I knew I had to wait patiently for the intensivist to come by for rounds. Waiting seemed reasonable given that things were not quite dire, but COVID-19 had stolen all of our certainty and the time from “not quite dire” to “too late” seemed ever more unpredictable. My heart raced, and I calmed my nerves by picturing the intensivist coming around the corner.
It didn’t help that my phone kept buzzing in my pocket. My father was an inpatient in another hospital more than an hour away, alone and scared, and he kept calling. I finally answered, only to hear his gruff voice telling me he was going to just get dressed and leave. He had had his procedure and he wasn’t going to wait around for some self-important doctor to give him his results. He felt fine. He wasn’t staying there another moment.
I begged him to wait for his doctor as I continued to watch my own patient’s monitor (oxygen level down again, down … down … down … now back up a bit — keep going, please keep going — okay, stable). My father had severe anemia and I knew that he needed more than a single test before being discharged home. I told him that hopefully the doctor would come soon to help create a proper treatment plan for him. He reluctantly agreed to wait, but the tone of his voice did little to reassure me.
Eventually, the intensivist arrived; I donned my PPE and we entered the patient’s room. I gave my report as she slowly and carefully assessed the patient. Chart review, assessment of blood work, neuro exam, heart monitor, oxygen monitor. Together we silently watched the oxygen monitor’s dance.
“Why wasn’t this patient intubated last night?” she asked. “What were they thinking?” After what seemed an eternity, I heard, “Okay — prep for intubation.”
Prep for intubation
I tore my attention away from the buzzing in my pocket. I quickly went over the steps I had tried to memorize the night before. Focus! I need to focus. What has to happen in the room before I leave? We had limited PPE and moving in and out of the room was simply not an option. I ignored the buzzing and tried my best to organize the equipment.
Once I had alerted the rest of the team about the upcoming intubation, I knew I had a few moments before “go time.” It took a huge team of professionals to intubate during the worst of the COVID-19 times and people were busy making the necessary preparations. I excused myself for a moment and found a private space and listened to the message. It was the nurse from my dad’s ward; I needed to call them as soon as I could.
I immediately dialled the number I knew by heart, and when the nurse came to the phone, I spoke as quickly as I could. “I’m so sorry I missed your call, really I am. I want to help my father, but I’m working in the ICU and I was in full PPE when you called. And I need to go right now to help with an intubation. I’m so sorry — I hope you understand. How can I help in the next few moments?” I spoke quickly — trying to fit it all in. There was a pause and I held my own breath — oh my God, she thinks I’m a horrible person. Who says things like that when their father is in the hospital? I wanted to take it all back. I wanted to run away. I wanted this to end.

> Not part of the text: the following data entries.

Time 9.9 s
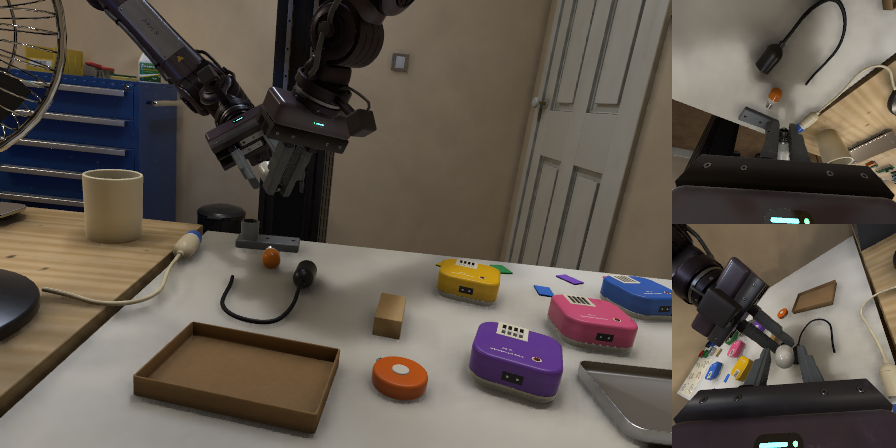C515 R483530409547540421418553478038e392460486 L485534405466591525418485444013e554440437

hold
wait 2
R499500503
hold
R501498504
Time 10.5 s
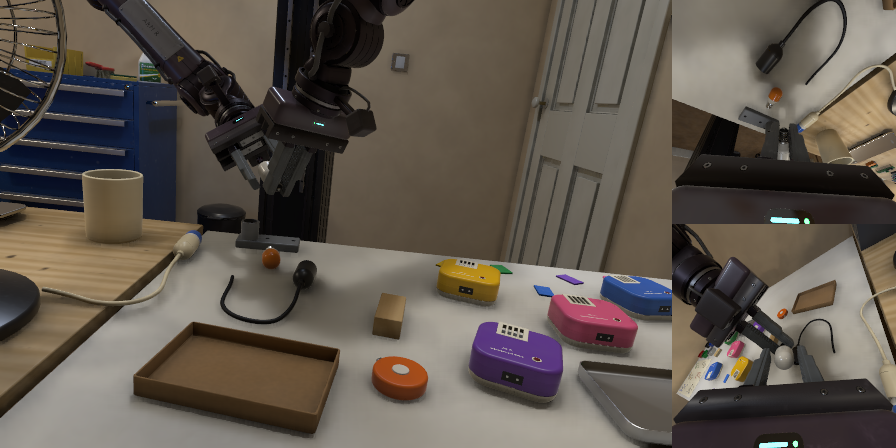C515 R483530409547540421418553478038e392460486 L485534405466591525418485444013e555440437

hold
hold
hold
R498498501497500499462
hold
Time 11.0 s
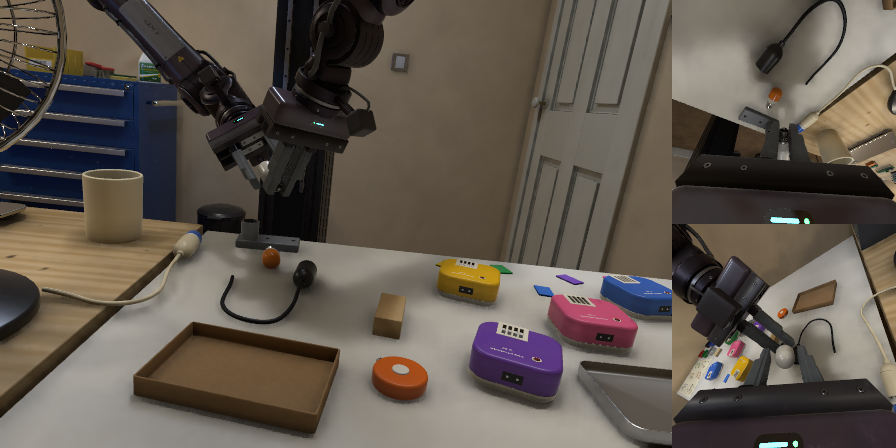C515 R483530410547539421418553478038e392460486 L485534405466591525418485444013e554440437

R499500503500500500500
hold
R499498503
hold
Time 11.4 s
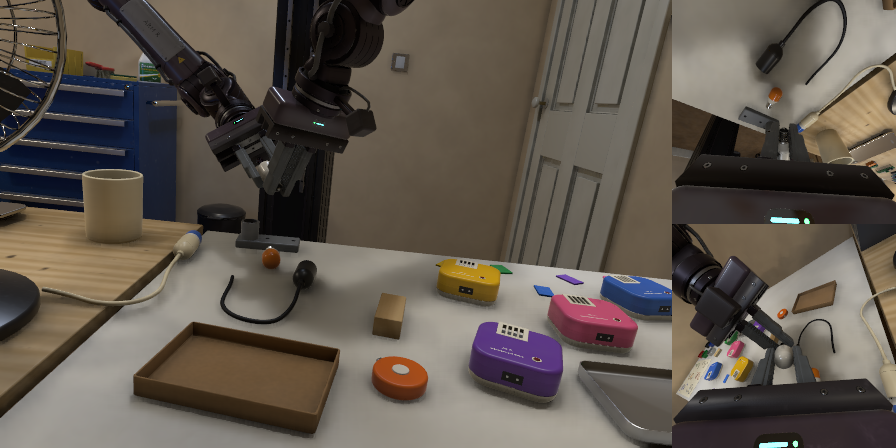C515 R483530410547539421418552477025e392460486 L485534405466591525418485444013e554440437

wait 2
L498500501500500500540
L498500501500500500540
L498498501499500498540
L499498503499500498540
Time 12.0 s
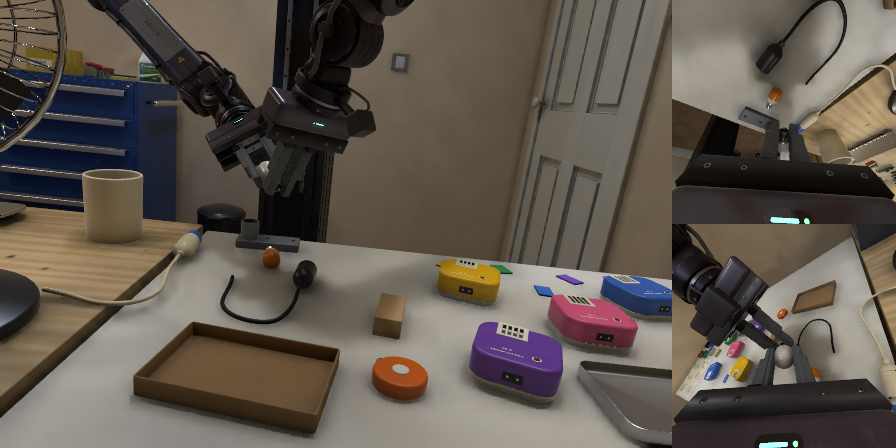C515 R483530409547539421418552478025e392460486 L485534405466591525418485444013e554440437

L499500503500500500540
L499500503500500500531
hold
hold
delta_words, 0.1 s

“You sound so very stressed. Please don’t worry. We’re here to help. I am here.”
Time stood still. I felt like she was next to me.
“It’s going to be okay. Go and tend to your patient. We’ll care for your father. His procedure went well. I’ll call you to give you updates, but I don’t expect you to answer your phone. I just want you to be aware of what’s happening.”

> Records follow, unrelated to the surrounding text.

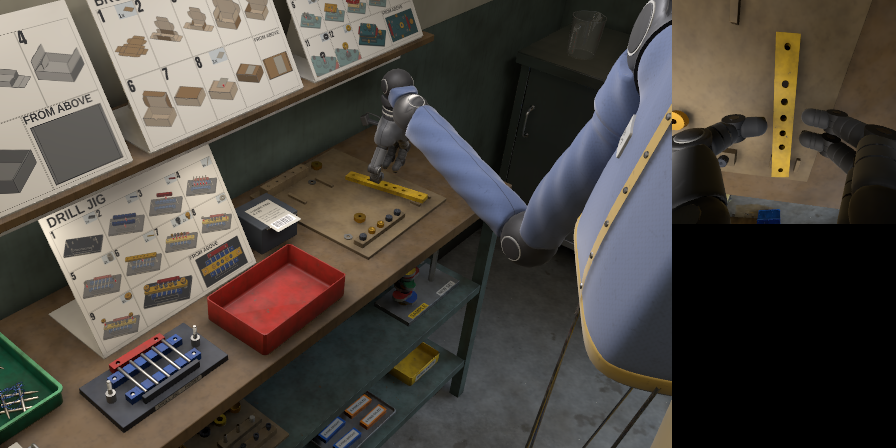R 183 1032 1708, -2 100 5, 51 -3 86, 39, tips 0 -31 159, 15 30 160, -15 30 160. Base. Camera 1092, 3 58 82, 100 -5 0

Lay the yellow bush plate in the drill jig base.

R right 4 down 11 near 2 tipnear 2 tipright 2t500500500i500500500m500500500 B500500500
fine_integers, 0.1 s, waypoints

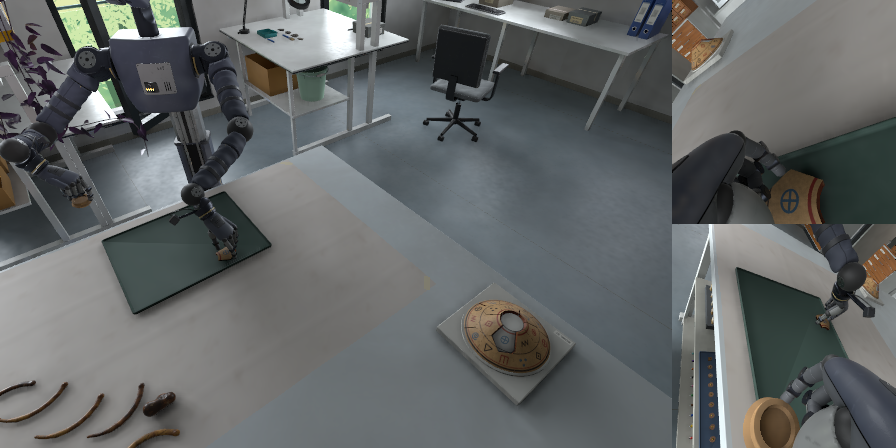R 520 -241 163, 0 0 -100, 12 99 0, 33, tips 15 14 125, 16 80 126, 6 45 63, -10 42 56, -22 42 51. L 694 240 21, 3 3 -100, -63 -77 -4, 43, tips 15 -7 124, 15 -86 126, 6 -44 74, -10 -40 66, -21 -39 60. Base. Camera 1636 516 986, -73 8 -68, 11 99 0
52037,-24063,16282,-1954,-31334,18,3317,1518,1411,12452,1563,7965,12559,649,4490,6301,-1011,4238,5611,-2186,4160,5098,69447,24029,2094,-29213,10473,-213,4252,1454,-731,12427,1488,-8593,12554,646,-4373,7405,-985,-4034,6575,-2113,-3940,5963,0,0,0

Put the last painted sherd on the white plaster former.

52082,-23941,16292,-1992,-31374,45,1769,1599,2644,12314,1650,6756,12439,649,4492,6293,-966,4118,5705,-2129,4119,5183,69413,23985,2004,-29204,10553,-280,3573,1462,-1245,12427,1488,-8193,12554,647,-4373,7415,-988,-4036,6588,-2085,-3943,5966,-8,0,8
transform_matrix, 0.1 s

I choked back tears as I thanked her. I jotted down her name somewhere in the middle of my “ICU cheat sheets” and I ran into the bathroom where I could lock a door and I began to weep. A flow of what seemed to be endless tears streamed down my cheeks. Tears born from fear, from exhaustion, from guilt. Tears unleashed by the kindness of someone who understood. She had gifted me with kindness and caring. Her gentle yet assertive words had broken down all my carefully constructed walls that I believed I needed to keep me standing through this disaster but prevented me from feeling, from breathing through my own fears and pain.

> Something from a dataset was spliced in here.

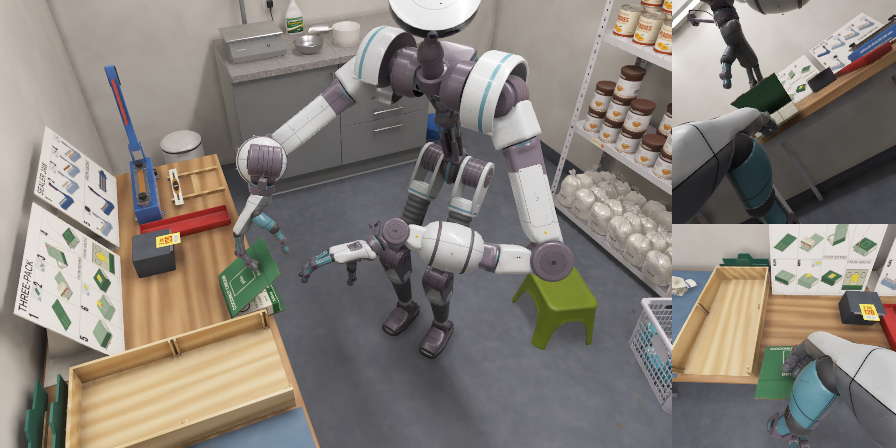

Freed from these constraints, I wept as I used to as a child, with my whole body, gasping after each deep sob. I felt space open up inside where the pain and fear used to reside. When there were no more tears, I turned on the tap and washed my face. My heart felt a little bit lighter. I took a deep, unobstructed, cleansing breath and rehearsed the role I would play in the room as I walked back toward my patient. I donned my PPE and took my place, ready to join the team as we flawlessly helped to ease the pain of breathing.
Acknowledgements:
This article would not have come to be without the encouragement and mentorship of Dr. Karen Gold, program lead and instructor in the Narrative-Based Medicine Program at the Temerty Faculty of Medicine, University of Toronto. The author acknowledges the thoughtful comments and suggested edits made by the anonymous peer reviewers and Dr. Monica Kidd, CMAJ associate editor.
Footnotes
This article has been peer reviewed.
This is a true story. The author’s father has given his consent for this story to be told.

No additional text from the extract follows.